En el mundo cultural mediático llevamos casi un mes colonizados por el lanzamiento de dos creaciones: el disco de Rosalía y el premio Planeta de Juan del Val. No sigo a ninguno de los dos, lo que me permite hablar de ellos no como creadores, sino como fenómenos mediáticos que me llegan aunque no quiera: los tentáculos del marketing digital son inescrutables y se cuelan hasta el último reducto. Quienes sentimos aprensión ante los excesos virales de la publicidad, experimentamos inevitablemente una aversión al producto de moda inversamente proporcional a la adhesión que la campaña pretende crear: según aumenta la magnitud del fenómeno, disminuye nuestro deseo de oír hablar de él.
Y la magnitud de estos dos acontecimientos publicitarios ha sido casi monstruosa.

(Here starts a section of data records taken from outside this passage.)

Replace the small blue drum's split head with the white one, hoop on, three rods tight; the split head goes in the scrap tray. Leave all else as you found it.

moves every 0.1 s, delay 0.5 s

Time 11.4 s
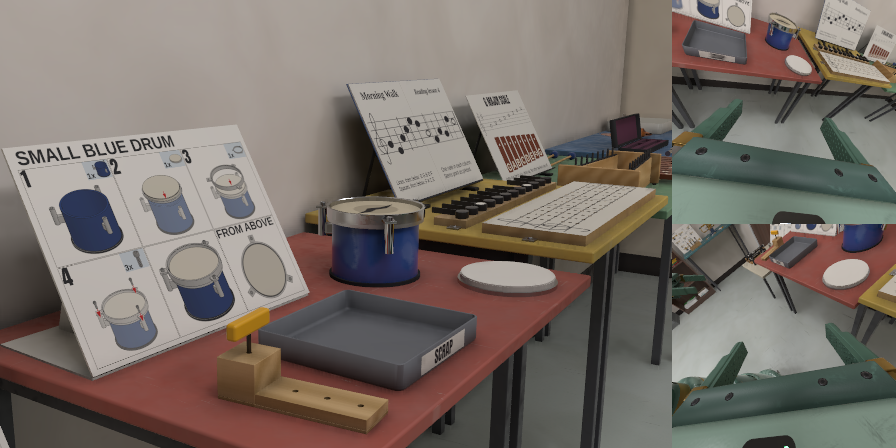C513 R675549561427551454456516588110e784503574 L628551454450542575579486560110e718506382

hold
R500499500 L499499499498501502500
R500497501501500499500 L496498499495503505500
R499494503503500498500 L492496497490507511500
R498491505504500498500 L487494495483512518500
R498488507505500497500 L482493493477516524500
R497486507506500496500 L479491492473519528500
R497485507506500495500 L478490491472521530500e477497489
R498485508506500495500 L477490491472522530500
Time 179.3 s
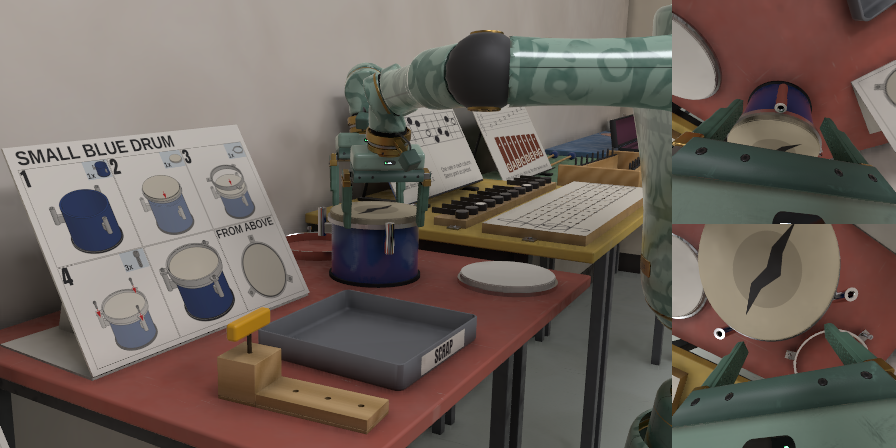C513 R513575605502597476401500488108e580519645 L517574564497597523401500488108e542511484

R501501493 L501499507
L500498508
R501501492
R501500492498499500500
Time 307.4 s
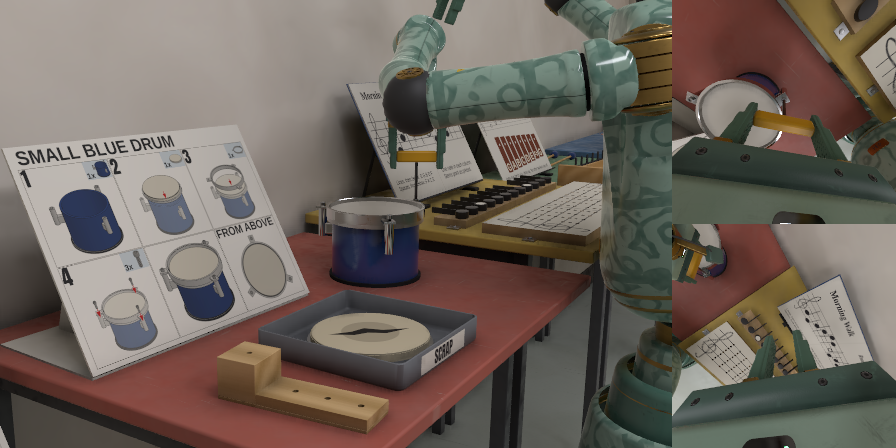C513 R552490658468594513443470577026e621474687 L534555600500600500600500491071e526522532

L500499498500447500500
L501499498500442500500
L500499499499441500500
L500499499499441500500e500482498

A diferencia de otros lanzamientos bomba que generan debate y polarización de opiniones, ambos han obtenido un consenso casi unánime. En el caso de Rosalía, un consenso positivo: la inmensa mayoría de las críticas son elogiosas. En el de Juan del Val, un consenso negativo: una mayoría aplastante de opiniones son demoledoras, sean de críticos profesionales o de lectores comunes. Sin duda se trata de dos fenómenos de distinto alcance, el primero global y el segundo nacional. Y también de autores muy diferentes: la primera es una profesional de la música, ha vivido por y para ella. El segundo es un profesional de algo, no sé muy bien de qué.
Hay consenso positivo por la obra de Rosalía y consenso negativo por la de Juan del Val
Pero ambos lanzamientos tienen algo en común: la expectación creada por la viralización de contenidos ha sido tan explosiva que el producto que se promociona es casi lo de menos: queda ensombrecido por un marketing que ya no se desarrolla a escala humana.
A poco que nos interese consultar cualquier noticia en línea, nos vemos sometidos a un acoso publicitario nunca antes conocido. De forma directa, indirecta, disfrazada de entrevista o enredada en las redes, una plaga de contenidos intrusivos trata de desviar nuestra atención al son que toca el algoritmo de turno. Y como la publicidad solo entiende de beneficios (no de calidades), amplifica con el mismo ímpetu lo bueno, lo malo y lo regular. Si somos permeables a la moda, algo crédulos o manipulables, demasiado gregarios o demasiado jóvenes, da miedo pensar qué nos pueden llegar a vender. O peor aún: a regalar.